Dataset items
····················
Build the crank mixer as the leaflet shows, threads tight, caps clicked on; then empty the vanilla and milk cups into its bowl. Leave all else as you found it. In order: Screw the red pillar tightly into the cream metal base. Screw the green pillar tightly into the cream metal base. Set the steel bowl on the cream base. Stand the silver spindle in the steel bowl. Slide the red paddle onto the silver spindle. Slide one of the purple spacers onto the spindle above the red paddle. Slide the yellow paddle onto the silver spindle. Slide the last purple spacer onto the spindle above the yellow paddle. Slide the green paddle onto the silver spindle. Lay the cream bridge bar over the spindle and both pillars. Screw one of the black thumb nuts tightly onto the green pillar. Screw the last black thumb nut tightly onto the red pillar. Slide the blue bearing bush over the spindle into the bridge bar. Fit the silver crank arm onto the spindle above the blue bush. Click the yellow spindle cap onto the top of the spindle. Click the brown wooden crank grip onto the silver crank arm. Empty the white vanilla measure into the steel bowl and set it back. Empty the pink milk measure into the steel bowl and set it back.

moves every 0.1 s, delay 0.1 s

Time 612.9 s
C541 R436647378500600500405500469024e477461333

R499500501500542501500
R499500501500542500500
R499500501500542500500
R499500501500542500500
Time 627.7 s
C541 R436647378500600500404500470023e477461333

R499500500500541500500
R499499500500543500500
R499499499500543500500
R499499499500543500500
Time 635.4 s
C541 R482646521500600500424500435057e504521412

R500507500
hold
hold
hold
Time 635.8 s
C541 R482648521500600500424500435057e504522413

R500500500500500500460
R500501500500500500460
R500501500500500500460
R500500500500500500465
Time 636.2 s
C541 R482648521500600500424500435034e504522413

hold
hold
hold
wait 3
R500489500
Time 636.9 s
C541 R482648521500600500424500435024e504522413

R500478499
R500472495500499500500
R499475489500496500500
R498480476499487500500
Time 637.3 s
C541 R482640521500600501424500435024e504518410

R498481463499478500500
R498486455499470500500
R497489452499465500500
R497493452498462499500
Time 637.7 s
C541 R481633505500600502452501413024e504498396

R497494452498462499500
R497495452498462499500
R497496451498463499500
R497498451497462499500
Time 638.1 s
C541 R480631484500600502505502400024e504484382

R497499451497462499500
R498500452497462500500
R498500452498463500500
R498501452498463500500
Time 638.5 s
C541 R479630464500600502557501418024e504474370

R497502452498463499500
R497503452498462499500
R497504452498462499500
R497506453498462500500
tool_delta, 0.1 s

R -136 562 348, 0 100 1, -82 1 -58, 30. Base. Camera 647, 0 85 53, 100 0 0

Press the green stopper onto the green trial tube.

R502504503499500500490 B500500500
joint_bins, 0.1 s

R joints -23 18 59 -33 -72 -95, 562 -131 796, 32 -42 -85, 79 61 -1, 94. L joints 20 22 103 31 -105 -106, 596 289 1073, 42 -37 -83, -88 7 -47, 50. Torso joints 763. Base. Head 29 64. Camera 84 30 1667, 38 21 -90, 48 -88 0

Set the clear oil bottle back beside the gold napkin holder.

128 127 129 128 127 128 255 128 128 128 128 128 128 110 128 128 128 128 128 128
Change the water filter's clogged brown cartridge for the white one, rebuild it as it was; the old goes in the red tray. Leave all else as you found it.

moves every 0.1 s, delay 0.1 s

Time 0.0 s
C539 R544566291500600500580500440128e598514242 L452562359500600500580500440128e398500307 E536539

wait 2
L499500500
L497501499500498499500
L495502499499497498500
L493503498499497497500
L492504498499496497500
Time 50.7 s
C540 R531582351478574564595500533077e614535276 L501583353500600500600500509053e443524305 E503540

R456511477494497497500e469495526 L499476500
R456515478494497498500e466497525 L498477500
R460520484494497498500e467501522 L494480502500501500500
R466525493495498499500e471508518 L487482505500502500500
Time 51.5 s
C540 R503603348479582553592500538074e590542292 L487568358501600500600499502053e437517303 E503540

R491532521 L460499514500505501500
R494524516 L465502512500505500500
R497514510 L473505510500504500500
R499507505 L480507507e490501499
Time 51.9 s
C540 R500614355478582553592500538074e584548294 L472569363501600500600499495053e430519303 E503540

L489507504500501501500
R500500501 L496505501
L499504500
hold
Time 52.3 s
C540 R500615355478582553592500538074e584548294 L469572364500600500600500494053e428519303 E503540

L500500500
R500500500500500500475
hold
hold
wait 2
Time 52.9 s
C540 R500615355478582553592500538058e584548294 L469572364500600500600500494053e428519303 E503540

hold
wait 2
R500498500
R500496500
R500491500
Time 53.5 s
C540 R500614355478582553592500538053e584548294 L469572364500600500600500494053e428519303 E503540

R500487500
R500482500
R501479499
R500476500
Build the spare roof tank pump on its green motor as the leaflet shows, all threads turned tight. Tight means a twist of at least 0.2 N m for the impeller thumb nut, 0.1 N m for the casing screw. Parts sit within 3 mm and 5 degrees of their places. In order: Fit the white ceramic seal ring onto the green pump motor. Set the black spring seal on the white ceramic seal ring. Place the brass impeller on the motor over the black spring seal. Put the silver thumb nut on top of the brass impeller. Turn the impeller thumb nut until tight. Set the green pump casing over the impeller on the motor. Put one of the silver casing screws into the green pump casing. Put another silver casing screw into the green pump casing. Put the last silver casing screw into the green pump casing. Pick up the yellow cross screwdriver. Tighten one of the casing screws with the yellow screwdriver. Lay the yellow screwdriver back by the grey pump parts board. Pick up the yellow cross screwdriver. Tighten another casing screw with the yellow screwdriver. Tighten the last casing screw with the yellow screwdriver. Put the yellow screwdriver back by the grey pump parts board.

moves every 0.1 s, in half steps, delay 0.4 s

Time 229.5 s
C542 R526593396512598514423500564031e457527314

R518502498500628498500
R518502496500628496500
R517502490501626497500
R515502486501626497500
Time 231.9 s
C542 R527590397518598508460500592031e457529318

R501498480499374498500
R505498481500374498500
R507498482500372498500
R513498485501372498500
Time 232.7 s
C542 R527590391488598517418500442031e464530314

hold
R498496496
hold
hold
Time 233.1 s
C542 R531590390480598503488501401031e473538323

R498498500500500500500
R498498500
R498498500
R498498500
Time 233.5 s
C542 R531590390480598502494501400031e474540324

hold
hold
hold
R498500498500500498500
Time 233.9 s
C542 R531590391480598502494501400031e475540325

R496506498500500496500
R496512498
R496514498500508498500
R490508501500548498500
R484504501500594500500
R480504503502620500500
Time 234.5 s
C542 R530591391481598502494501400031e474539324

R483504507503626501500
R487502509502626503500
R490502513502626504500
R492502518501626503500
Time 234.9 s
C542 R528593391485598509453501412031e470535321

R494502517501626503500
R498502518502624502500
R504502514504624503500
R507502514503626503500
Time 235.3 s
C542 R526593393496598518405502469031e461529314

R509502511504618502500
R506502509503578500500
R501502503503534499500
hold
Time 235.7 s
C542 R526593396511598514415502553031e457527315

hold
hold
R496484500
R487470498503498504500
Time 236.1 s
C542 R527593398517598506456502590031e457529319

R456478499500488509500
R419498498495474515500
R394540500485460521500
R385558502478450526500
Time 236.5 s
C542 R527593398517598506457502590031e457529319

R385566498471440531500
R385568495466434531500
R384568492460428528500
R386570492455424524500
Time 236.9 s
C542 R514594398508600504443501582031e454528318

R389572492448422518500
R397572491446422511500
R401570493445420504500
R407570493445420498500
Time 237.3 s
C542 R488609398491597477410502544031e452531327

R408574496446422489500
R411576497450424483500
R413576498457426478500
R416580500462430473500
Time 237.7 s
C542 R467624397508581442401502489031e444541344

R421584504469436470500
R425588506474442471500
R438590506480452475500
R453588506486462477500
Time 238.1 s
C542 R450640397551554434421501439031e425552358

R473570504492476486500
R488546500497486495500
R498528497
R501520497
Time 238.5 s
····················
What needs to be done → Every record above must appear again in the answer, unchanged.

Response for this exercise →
Build the crank mixer as the leaflet shows, threads tight, caps clicked on; then empty the vanilla and milk cups into its bowl. Leave all else as you found it. In order: Screw the red pillar tightly into the cream metal base. Screw the green pillar tightly into the cream metal base. Set the steel bowl on the cream base. Stand the silver spindle in the steel bowl. Slide the red paddle onto the silver spindle. Slide one of the purple spacers onto the spindle above the red paddle. Slide the yellow paddle onto the silver spindle. Slide the last purple spacer onto the spindle above the yellow paddle. Slide the green paddle onto the silver spindle. Lay the cream bridge bar over the spindle and both pillars. Screw one of the black thumb nuts tightly onto the green pillar. Screw the last black thumb nut tightly onto the red pillar. Slide the blue bearing bush over the spindle into the bridge bar. Fit the silver crank arm onto the spindle above the blue bush. Click the yellow spindle cap onto the top of the spindle. Click the brown wooden crank grip onto the silver crank arm. Empty the white vanilla measure into the steel bowl and set it back. Empty the pink milk measure into the steel bowl and set it back.

moves every 0.1 s, delay 0.1 s

Time 612.9 s
C541 R436647378500600500405500469024e477461333

R499500501500542501500
R499500501500542500500
R499500501500542500500
R499500501500542500500
Time 627.7 s
C541 R436647378500600500404500470023e477461333

R499500500500541500500
R499499500500543500500
R499499499500543500500
R499499499500543500500
Time 635.4 s
C541 R482646521500600500424500435057e504521412

R500507500
hold
hold
hold
Time 635.8 s
C541 R482648521500600500424500435057e504522413

R500500500500500500460
R500501500500500500460
R500501500500500500460
R500500500500500500465
Time 636.2 s
C541 R482648521500600500424500435034e504522413

hold
hold
hold
wait 3
R500489500
Time 636.9 s
C541 R482648521500600500424500435024e504522413

R500478499
R500472495500499500500
R499475489500496500500
R498480476499487500500
Time 637.3 s
C541 R482640521500600501424500435024e504518410

R498481463499478500500
R498486455499470500500
R497489452499465500500
R497493452498462499500
Time 637.7 s
C541 R481633505500600502452501413024e504498396

R497494452498462499500
R497495452498462499500
R497496451498463499500
R497498451497462499500
Time 638.1 s
C541 R480631484500600502505502400024e504484382

R497499451497462499500
R498500452497462500500
R498500452498463500500
R498501452498463500500
Time 638.5 s
C541 R479630464500600502557501418024e504474370

R497502452498463499500
R497503452498462499500
R497504452498462499500
R497506453498462500500
tool_delta, 0.1 s

R -136 562 348, 0 100 1, -82 1 -58, 30. Base. Camera 647, 0 85 53, 100 0 0

Press the green stopper onto the green trial tube.

R502504503499500500490 B500500500
joint_bins, 0.1 s

R joints -23 18 59 -33 -72 -95, 562 -131 796, 32 -42 -85, 79 61 -1, 94. L joints 20 22 103 31 -105 -106, 596 289 1073, 42 -37 -83, -88 7 -47, 50. Torso joints 763. Base. Head 29 64. Camera 84 30 1667, 38 21 -90, 48 -88 0

Set the clear oil bottle back beside the gold napkin holder.

128 127 129 128 127 128 255 128 128 128 128 128 128 110 128 128 128 128 128 128
Change the water filter's clogged brown cartridge for the white one, rebuild it as it was; the old goes in the red tray. Leave all else as you found it.

moves every 0.1 s, delay 0.1 s

Time 0.0 s
C539 R544566291500600500580500440128e598514242 L452562359500600500580500440128e398500307 E536539

wait 2
L499500500
L497501499500498499500
L495502499499497498500
L493503498499497497500
L492504498499496497500
Time 50.7 s
C540 R531582351478574564595500533077e614535276 L501583353500600500600500509053e443524305 E503540

R456511477494497497500e469495526 L499476500
R456515478494497498500e466497525 L498477500
R460520484494497498500e467501522 L494480502500501500500
R466525493495498499500e471508518 L487482505500502500500
Time 51.5 s
C540 R503603348479582553592500538074e590542292 L487568358501600500600499502053e437517303 E503540

R491532521 L460499514500505501500
R494524516 L465502512500505500500
R497514510 L473505510500504500500
R499507505 L480507507e490501499
Time 51.9 s
C540 R500614355478582553592500538074e584548294 L472569363501600500600499495053e430519303 E503540

L489507504500501501500
R500500501 L496505501
L499504500
hold
Time 52.3 s
C540 R500615355478582553592500538074e584548294 L469572364500600500600500494053e428519303 E503540

L500500500
R500500500500500500475
hold
hold
wait 2
Time 52.9 s
C540 R500615355478582553592500538058e584548294 L469572364500600500600500494053e428519303 E503540

hold
wait 2
R500498500
R500496500
R500491500
Time 53.5 s
C540 R500614355478582553592500538053e584548294 L469572364500600500600500494053e428519303 E503540

R500487500
R500482500
R501479499
R500476500
Build the spare roof tank pump on its green motor as the leaflet shows, all threads turned tight. Tight means a twist of at least 0.2 N m for the impeller thumb nut, 0.1 N m for the casing screw. Parts sit within 3 mm and 5 degrees of their places. In order: Fit the white ceramic seal ring onto the green pump motor. Set the black spring seal on the white ceramic seal ring. Place the brass impeller on the motor over the black spring seal. Put the silver thumb nut on top of the brass impeller. Turn the impeller thumb nut until tight. Set the green pump casing over the impeller on the motor. Put one of the silver casing screws into the green pump casing. Put another silver casing screw into the green pump casing. Put the last silver casing screw into the green pump casing. Pick up the yellow cross screwdriver. Tighten one of the casing screws with the yellow screwdriver. Lay the yellow screwdriver back by the grey pump parts board. Pick up the yellow cross screwdriver. Tighten another casing screw with the yellow screwdriver. Tighten the last casing screw with the yellow screwdriver. Put the yellow screwdriver back by the grey pump parts board.

moves every 0.1 s, in half steps, delay 0.4 s

Time 229.5 s
C542 R526593396512598514423500564031e457527314

R518502498500628498500
R518502496500628496500
R517502490501626497500
R515502486501626497500
Time 231.9 s
C542 R527590397518598508460500592031e457529318

R501498480499374498500
R505498481500374498500
R507498482500372498500
R513498485501372498500
Time 232.7 s
C542 R527590391488598517418500442031e464530314

hold
R498496496
hold
hold
Time 233.1 s
C542 R531590390480598503488501401031e473538323

R498498500500500500500
R498498500
R498498500
R498498500
Time 233.5 s
C542 R531590390480598502494501400031e474540324

hold
hold
hold
R498500498500500498500
Time 233.9 s
C542 R531590391480598502494501400031e475540325

R496506498500500496500
R496512498
R496514498500508498500
R490508501500548498500
R484504501500594500500
R480504503502620500500
Time 234.5 s
C542 R530591391481598502494501400031e474539324

R483504507503626501500
R487502509502626503500
R490502513502626504500
R492502518501626503500
Time 234.9 s
C542 R528593391485598509453501412031e470535321

R494502517501626503500
R498502518502624502500
R504502514504624503500
R507502514503626503500
Time 235.3 s
C542 R526593393496598518405502469031e461529314

R509502511504618502500
R506502509503578500500
R501502503503534499500
hold
Time 235.7 s
C542 R526593396511598514415502553031e457527315

hold
hold
R496484500
R487470498503498504500
Time 236.1 s
C542 R527593398517598506456502590031e457529319

R456478499500488509500
R419498498495474515500
R394540500485460521500
R385558502478450526500
Time 236.5 s
C542 R527593398517598506457502590031e457529319

R385566498471440531500
R385568495466434531500
R384568492460428528500
R386570492455424524500
Time 236.9 s
C542 R514594398508600504443501582031e454528318

R389572492448422518500
R397572491446422511500
R401570493445420504500
R407570493445420498500
Time 237.3 s
C542 R488609398491597477410502544031e452531327

R408574496446422489500
R411576497450424483500
R413576498457426478500
R416580500462430473500
Time 237.7 s
C542 R467624397508581442401502489031e444541344

R421584504469436470500
R425588506474442471500
R438590506480452475500
R453588506486462477500
Time 238.1 s
C542 R450640397551554434421501439031e425552358

R473570504492476486500
R488546500497486495500
R498528497
R501520497
Time 238.5 s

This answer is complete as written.